Scale static-content archives and tag pages with Nanoc

Nanoc is the static website generator that among other things powers this blog. Blogs often have taxonomy pages listing entries by topic and by publication date. Nanoc has some helper methods that can get these pages done quickly. But these methods don’t scale very well for large numbers of blog entries and taxonomies. Over time you’ll want to optimize beyond what Nanoc’s helper methods offer.

The problem with Nanoc’s helper methods is that they create a lot of unnecessary dependencies. The way most of the items-filtering focused helpers work ends up creating a dependency on every other site item, including static assets like images, to find the specific items you want. If any item changes, all items built with the default helpers need to be rebuilt even though no relevant items have changed.

Ideally, you want your pages to have as few dependencies as possible or you’ll slow down the site compilation significantly. Checking dependencies make up the brunt of processor-bottlenecks during compilation task for sites with many items.

Related: Speed up your static site generator and other I/O blocked tasks by using a performant file system.

Let’s take a simplified look at what the sorted_articles helper method does to return a list of articles sorted by creation date:

@items
  .select { |item|
    item[:kind] == "article"
  }
  .sort_by { |item|
    item[:created_at]
  }
  .reverse

Using @items.select in a layout template would create a dependency on every item in the project. Other helpers that work with items have the exact same problem, so let’s get rid of the helper methods and optimize!

Assuming you know where your articles are located (like /entry/) you can speed this up using the @items.find_all method to filter the dependencies. This method accepts one glob pattern, which will reduce the dependency tracking to just the items that match the pattern:

@items
  .find_all("/entry/*.html")
  .sort_by { |item|
    item[:created_at]
  }
  .reverse

For a blog, you’d probably use something like the above in at least three different templates to generate the front page, an XML syndication feed file, and an XML site map file. In other words, you’d be doing the same task three times.

You can speed up things again by moving the item filtering out of the template and over into to the pre-processor. We can build on the above to create yearly archives and tag pages while only doing a single pass through the full list of items. We’ve already got a list of entries sorted by date, so let’s filter out lists of items per year and tag as well:

# SPDX-License-Identifier: CC0-1.0

year_arch = Hash.new
tags_arch = Hash.new

@items
  .find_all("/entry/*.html")
  .each { |item|
    year = item[:created_at].utc.year
    unless year_arch.include?(year)
      year_arch[year] = Array.new
    end
    year_arch[year]
      .push(item.identifier.to_s)

    next if item[:tags].to_s.empty?

    item[:tags]
      .each do |tag|
        unless tags_arch.include?(tag)
          tags_arch[tag] = Array.new
        end
        tags_arch[tag]
          .push(item.identifier.to_s)
      end
  }
  .sort_by { |item|
    item[:created_at]
  }
  .reverse

You’ve then iterated through only the relevant items, just once, and built the hashes for each taxonomy along the way. The next step is to create the items and pass along the list of dependencies.

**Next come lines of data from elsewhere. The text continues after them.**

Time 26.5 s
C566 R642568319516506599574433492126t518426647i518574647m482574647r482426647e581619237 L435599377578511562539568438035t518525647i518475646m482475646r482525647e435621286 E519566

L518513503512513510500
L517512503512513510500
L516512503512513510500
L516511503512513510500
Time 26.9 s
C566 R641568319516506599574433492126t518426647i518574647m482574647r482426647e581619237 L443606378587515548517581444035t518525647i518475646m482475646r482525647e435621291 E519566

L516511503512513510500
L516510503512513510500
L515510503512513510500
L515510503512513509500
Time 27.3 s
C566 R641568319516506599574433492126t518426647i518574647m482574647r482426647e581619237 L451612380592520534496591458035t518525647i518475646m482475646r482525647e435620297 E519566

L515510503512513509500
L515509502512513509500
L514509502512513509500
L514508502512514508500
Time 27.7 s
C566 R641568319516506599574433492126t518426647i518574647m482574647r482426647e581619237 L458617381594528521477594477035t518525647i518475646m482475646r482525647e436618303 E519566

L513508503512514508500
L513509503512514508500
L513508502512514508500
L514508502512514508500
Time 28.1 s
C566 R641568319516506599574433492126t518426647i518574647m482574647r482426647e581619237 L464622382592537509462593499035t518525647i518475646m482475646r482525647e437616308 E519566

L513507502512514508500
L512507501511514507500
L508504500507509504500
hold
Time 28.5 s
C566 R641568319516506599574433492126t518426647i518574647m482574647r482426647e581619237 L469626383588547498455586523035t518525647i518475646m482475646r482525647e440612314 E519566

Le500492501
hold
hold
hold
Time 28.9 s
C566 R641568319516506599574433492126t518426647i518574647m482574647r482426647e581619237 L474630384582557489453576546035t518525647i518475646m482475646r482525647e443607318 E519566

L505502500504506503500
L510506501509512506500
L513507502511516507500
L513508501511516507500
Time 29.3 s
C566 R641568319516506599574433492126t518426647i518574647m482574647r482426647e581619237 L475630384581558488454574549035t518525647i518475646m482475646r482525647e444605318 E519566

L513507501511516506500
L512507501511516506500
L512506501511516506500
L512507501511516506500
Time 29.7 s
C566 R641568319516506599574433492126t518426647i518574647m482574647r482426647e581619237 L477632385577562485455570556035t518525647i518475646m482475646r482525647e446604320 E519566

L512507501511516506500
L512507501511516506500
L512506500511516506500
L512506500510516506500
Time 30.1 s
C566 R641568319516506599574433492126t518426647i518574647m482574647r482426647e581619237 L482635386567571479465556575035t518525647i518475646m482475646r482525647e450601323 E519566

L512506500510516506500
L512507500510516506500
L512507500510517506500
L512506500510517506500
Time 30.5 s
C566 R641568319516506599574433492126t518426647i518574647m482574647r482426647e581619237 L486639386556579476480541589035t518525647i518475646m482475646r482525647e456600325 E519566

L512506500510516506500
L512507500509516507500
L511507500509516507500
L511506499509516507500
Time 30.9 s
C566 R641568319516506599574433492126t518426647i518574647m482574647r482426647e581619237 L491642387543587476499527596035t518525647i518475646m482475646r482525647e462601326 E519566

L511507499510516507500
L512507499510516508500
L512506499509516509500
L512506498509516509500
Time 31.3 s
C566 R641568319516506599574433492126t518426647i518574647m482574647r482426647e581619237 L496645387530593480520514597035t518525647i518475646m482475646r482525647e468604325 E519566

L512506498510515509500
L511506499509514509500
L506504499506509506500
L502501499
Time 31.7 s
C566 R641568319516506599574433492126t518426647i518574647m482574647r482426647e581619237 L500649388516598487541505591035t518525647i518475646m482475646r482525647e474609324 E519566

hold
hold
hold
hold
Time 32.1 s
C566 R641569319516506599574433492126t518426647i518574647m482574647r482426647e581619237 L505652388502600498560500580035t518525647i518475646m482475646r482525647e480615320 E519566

# SPDX-License-Identifier: CC0-1.0

year_arch
  .each do |year, year_items|
    identifier = "/archive/#{year}.html"
    attr = {
      archive_year: year,
      archive_items: year_items,
      identifier: identifier
    }
    @items.create("", attr, identifier)
  end

tags_arch
  .each do |tag, tag_items|
    identifier = "/tag/#{tag}.html"
    attr = {
      archive_tag: tag,
      archive_items: tag_items,
      identifier: identifier
    }
    @items.create("", attr, identifier)
  end

In the relevant layouts, you can then access the pre-processed list of dependencies by reading the archive_items attribute and passing it along as a glob list to @items.find_all:

pattern = "{#{@item[:archive_items].join(',')}}"
@items.find_all(pattern)

I’ll leave it as an exercise for the reader to apply the same optimizations to their sitemaps, syndication feeds, front page, and other items that depend on other items.

Pro tip: Divide up your XML sitemap into multiple files, e.g. by creation year, and combine them again with an XML sitemap index. That way you won’t have one massive slow-to-calculate item that depends on all items.

Using the optimizations discussed in this article, I was able to reduce my compilation time by almost three quarters. More importantly, creating a new item no longer requires every item’s dependency to be recalculated. Also, adding a new tag or another year no longer adds a big performance penalty to the compilation time.

I’ve found plenty of references to Nanoc getting slow over time in ten-year old blog posts. The thing is, not much have changed in terms of the default helpers over the years. The helpers may very well be responsible for Nanoc’s reputation for being fast in the beginning and then slowing down over time.